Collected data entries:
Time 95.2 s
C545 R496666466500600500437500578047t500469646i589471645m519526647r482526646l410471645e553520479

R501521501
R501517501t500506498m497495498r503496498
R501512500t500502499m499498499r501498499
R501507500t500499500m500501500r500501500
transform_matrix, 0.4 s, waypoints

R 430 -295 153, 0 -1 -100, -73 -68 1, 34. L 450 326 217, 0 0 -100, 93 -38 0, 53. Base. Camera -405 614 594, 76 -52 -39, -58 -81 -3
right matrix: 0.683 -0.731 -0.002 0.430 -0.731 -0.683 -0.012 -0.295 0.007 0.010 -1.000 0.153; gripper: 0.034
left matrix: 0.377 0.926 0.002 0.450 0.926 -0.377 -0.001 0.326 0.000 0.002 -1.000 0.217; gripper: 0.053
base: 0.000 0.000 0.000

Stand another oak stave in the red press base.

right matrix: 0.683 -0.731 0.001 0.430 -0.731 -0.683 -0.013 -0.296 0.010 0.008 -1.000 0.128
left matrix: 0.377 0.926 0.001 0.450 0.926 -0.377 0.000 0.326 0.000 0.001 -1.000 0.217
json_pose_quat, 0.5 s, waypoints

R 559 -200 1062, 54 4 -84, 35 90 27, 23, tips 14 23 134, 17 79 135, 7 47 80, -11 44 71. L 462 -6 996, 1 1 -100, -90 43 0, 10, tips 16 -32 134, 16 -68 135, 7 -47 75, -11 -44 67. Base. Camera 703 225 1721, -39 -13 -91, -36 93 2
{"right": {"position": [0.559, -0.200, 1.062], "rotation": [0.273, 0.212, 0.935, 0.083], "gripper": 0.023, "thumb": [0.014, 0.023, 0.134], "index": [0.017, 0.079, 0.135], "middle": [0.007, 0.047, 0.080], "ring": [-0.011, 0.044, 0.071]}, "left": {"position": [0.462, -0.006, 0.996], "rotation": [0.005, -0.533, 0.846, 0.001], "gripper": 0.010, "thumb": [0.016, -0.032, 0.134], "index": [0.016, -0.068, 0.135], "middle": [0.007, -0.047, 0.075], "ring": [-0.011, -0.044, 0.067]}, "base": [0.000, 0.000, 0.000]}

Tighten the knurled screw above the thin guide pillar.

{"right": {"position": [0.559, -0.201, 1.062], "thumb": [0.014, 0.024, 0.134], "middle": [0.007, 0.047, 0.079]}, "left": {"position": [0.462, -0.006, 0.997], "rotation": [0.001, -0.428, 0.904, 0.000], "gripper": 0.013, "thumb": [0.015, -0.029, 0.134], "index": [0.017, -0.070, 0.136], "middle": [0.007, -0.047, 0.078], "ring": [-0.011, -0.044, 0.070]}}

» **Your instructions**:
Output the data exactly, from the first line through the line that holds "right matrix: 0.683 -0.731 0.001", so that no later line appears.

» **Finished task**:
Time 95.2 s
C545 R496666466500600500437500578047t500469646i589471645m519526647r482526646l410471645e553520479

R501521501
R501517501t500506498m497495498r503496498
R501512500t500502499m499498499r501498499
R501507500t500499500m500501500r500501500
transform_matrix, 0.4 s, waypoints

R 430 -295 153, 0 -1 -100, -73 -68 1, 34. L 450 326 217, 0 0 -100, 93 -38 0, 53. Base. Camera -405 614 594, 76 -52 -39, -58 -81 -3
right matrix: 0.683 -0.731 -0.002 0.430 -0.731 -0.683 -0.012 -0.295 0.007 0.010 -1.000 0.153; gripper: 0.034
left matrix: 0.377 0.926 0.002 0.450 0.926 -0.377 -0.001 0.326 0.000 0.002 -1.000 0.217; gripper: 0.053
base: 0.000 0.000 0.000

Stand another oak stave in the red press base.

right matrix: 0.683 -0.731 0.001 0.430 -0.731 -0.683 -0.013 -0.296 0.010 0.008 -1.000 0.128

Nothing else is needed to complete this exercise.